Missing her older daughter probably made Mrs. Deo realize Jyoti’s value, and soon she began to teach her cooking and cleaning. We saw less and less of Jyoti, as she took up jobs around the neighborhood.
A year later, Mrs. Deo retired and they moved out into the servants’ quarters of another officer’s house where Jyoti worked.
My mother finally got someone who’d clean the house to her specifications.

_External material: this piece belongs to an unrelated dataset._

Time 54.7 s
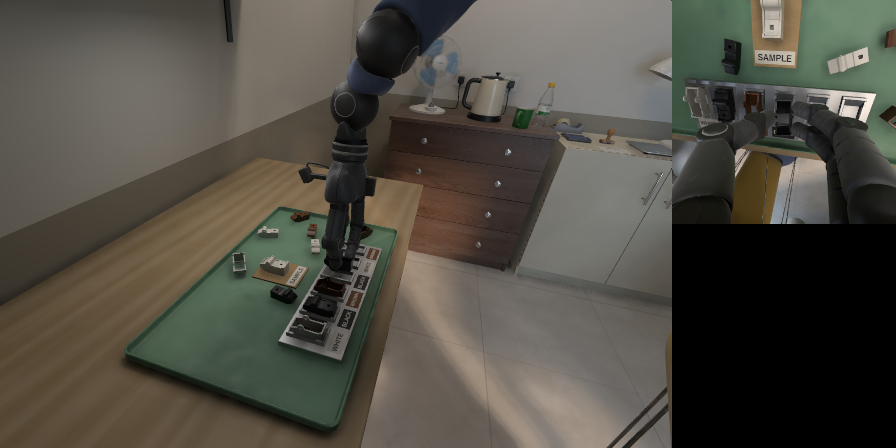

Years later, when I was in college in Mumbai, I got a letter from my mother:
“…Your father and I went to the hospital to see our neighbor Mr. Gill who was admitted with pneumonia. Guess whom we saw in the hallway? Mrs. Deo was there, crying her eyes out. Apparently Divya, who, by the way, has two children, a boy, 5, and a girl, 1, is admitted. You won’t believe what she told me. Divya’s brother-in-law, yes, the one who didn’t want to marry Jyoti, always harassed Divya about the dowry she family hadn’t given. And about how much she and her children eat! Divya isn’t tailoring much because of her little girl. Divya told him many times that if she was such a burden, she’d kill herself. Two days ago he said, “You are always threatening to kill yourself, so why don’t you?” Divya was very upset, and poured kerosene on herself. Her husband didn’t say anything, but her brother-in-law gave her matches! She lit a match and was on flames, when the children started shouting and some neighbors brought her here to the hospital. The police are asking her if it’s a case of bride-burning by the in-laws, but Divya said no. She worries what will happen to her children if her husband goes to jail. So she said it was an accident…”

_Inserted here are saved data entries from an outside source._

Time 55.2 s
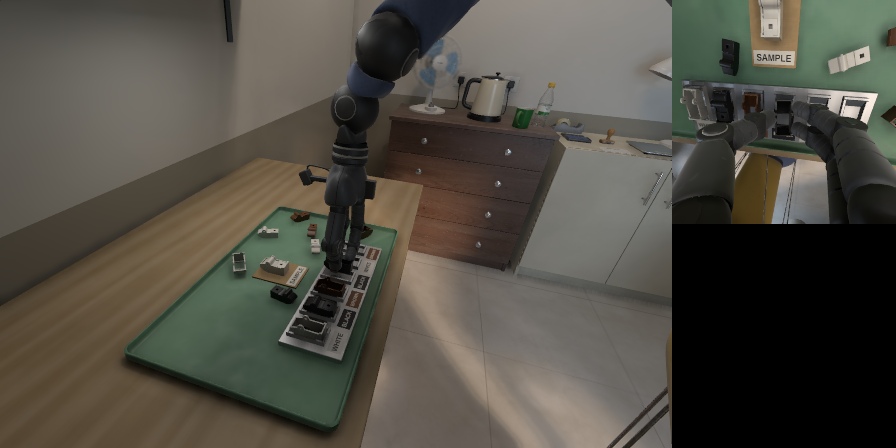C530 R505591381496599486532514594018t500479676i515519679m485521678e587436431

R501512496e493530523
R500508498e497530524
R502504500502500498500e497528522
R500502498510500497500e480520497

I was shocked. Poor Divya was dead. Bride-burning for dowry was something you read in the newspapers, something that happened to other people, not those you knew!
Divya died in the hospital of eighty percent burns, leaving behind two young children. Her husband Aditya came to visit Mrs. Deo after cremating his wife’s body.
“I’m sorry for everything. What am I going to do with the kids? Please let me marry your daughter Jyoti.”
Mrs. Deo was hesitant.
He wept. “Look at her limp! Who will marry her? What will happen to her after you die? Think about your grandchildren!”
Everyone in the neighborhood, including Mrs. Bapat and my mother told Mrs. Deo not to agree, but Mrs. Deo said, “Aditya promised me he’ll take care of Jyoti. I don’t know how long I’ll live.
This is for the best.”
My mother told me Aditya moved with Jyoti and the children to Mumbai, where he set up a frozen foods business.
Traveling by the local train in the busy metropolis of Mumbai, I used to look at the fellow passengers, hoping to see a familiar face.
I wonder what I’d say if I ever met Jyoti in person. I’d thought of several options.
I’m sorry I didn’t let you play carrom with me that day; I already had a player.
I hope Aditya is a good to you.
Do your nephew and niece call you Aunt, or Mother?
But the winner would surely be:
I’m glad you’re still alive.
Hearing a noise from upstairs, I was jolted back to reality.
“Sorry, I’m late,” said a woman, about my age, coming down the spiral staircase, dressed in jeans and a T-shirt. A faint fragrance of sandalwood incense sticks lingered on her person. I stared at her face. It was still beautiful.
She wore orthopedic boots, and there was only the slightest hint of a limp. She seemed harried but self-assured. I gawked at her as she shook my hand.
She stared at me just a second too long, before leading me into the family room. “We are planning to decorate the whole house. We’d like to hear some ideas.”
I swallowed hard. “I’ve brought my portfolio with me,” I said. “My company has many ideas, but would like to first hear what the client wants. We’ve decorated many homes in San Gabriel Valley, with ethnic themes. We follow Indian Vastu and Chinese Feng Shui. I hope you’ll like our work.”
She nodded, and asked to see the pictures of other homes.
I opened my portfolio eagerly, hoping she hadn’t recognized me.
Me, an officer’s child, the top student in my school, who went to college, and came to America, who was independent, strong, smart, and was working in a niche Interior Designer’s office.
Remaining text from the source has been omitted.